Reader Response: The E-Cycling Debate
New laws requiring manufacturers to provide recycling electronics are rapidly catching on. Since 2003, 19 states have passed such laws, and similar legislation has been introduced in 12 other states.

Lately, companies have begun to expand their efforts to make recycling safer for workers and more convenient for consumers. However, e-waste recycling rates in the U.S. are hovering just below a skimpy 20 percent. Photo: MSNBC.com
But electronic companies are fighting back. According to The Wall Street Journal, many manufacturers argue that recycling programs are too costly.

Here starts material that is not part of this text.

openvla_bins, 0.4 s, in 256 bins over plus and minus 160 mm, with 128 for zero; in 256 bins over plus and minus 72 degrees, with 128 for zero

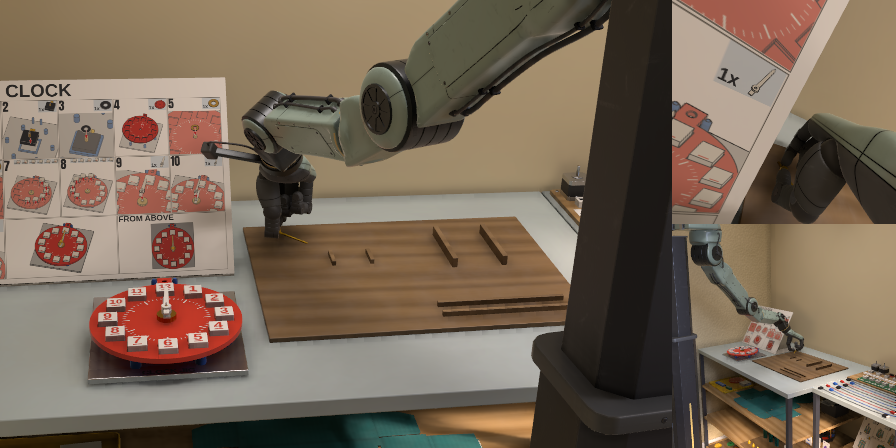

The Consumer Electronics Association, a New York-based organization that represents 2,000 electronics companies, poses an alternative: a city ordinance that would require companies to pick up obsolete electronics door-to-door, an effort that could cost the city $200 million annually.
Since the digital switch in June, thousands of television sets have ended up in landfills as some residents don’t have access to electronic recycling facilities.
The Electronics TakeBack Coalition says that too few TV manufacturers have recycling programs, and many that actually do exist are inadequate.
The debate is growing among manufacturers and recycling industries as recycling fraud and contamination cases continue to abound. Some manufacturers have even banned exporting e-waste abroad in order to combat these obstacles.
While companies such as Panasonic have expanded their recycling programs with drop-off sites, there are still several areas that are not represented.
So, let’s go to our readers.
Would you pay a couple of extra bucks for that iPod or new computer if that fee guaranteed the product would be recycled at the end of its life? Or, would you prefer to not pay the fee and have consumers take the responsibility for their electronics recycling?


Rachel White
posted on July 7th, 2009 at 6:46 pm
I would pay a couple of extra bucks in a heartbeat! As your post correctly notes, e-waste is a huge problem: According to the EPA, the United States generated over 3 tons of electronic waste in the year of 2007 alone. Close to 85% of this was landfilled or incinerated here. Most of the remaining 15% was shipped overseas for recycling; however overseas “recycling” frequently occurs under conditions that are unsafe for workers and the environment (for more, check out http://www.theelectronicstakeback.com). Clearly the systems that are currently in place in this country for recycling electronics aren’t working. It’s hard to even call existing recycling programs “systems” as they are frequently hard to access, haphazard and confusing.
I consider myself lucky to live in a city (Newton, MA) that collects electronics for recycling–even though I have to deliver them myself to the recycling center which is, of course, only open limited hours. But where do my old electronics go from there? I don’t know the answer to this question and I’m not sure I want to know.
Consumers, manufacturers, and government need to work together to solve this problem. I would be relieved to pay a little more for my next electronic gadget if I knew that the old one would be responsibly recycled.
Shane DiGiorgio
posted on July 8th, 2009 at 12:00 pm
I would prefer to not pay a fee but that’s only because I know of a drop off center in my area that is 99% landfill free. I live in Huntington Beach, California & have found that Orange Coast Computers & Recycling is free, convenient, keeps normal business hours 6 days a week. They will even unload your E-waste from your vehical. http://www.monitorheaven.com
Why should I have to pay more, when I know my electronics will be disposed of responsibly?
Maybe if there was some way to get my $ back if say I used an EPA approved Electronic waste recycler.
Lyon
posted on July 8th, 2009 at 12:21 pm
+1 on that. I’d gladly pay an extra few bucks to guarantee that the product I am buying will have an acceptable end-of-life disposal. For more on Life Cycle Analysis listen to this clip: http://www.morethansound.net/samples/Ecological-Awareness_in_15-minutes.mp3
In the third section, Daniel Goleman talks with Greg Norris, whose open-source LCA platform offers ubiquitous empowerment for businesses to quantify and lessen the negative environmental impacts of each product’s life cycle.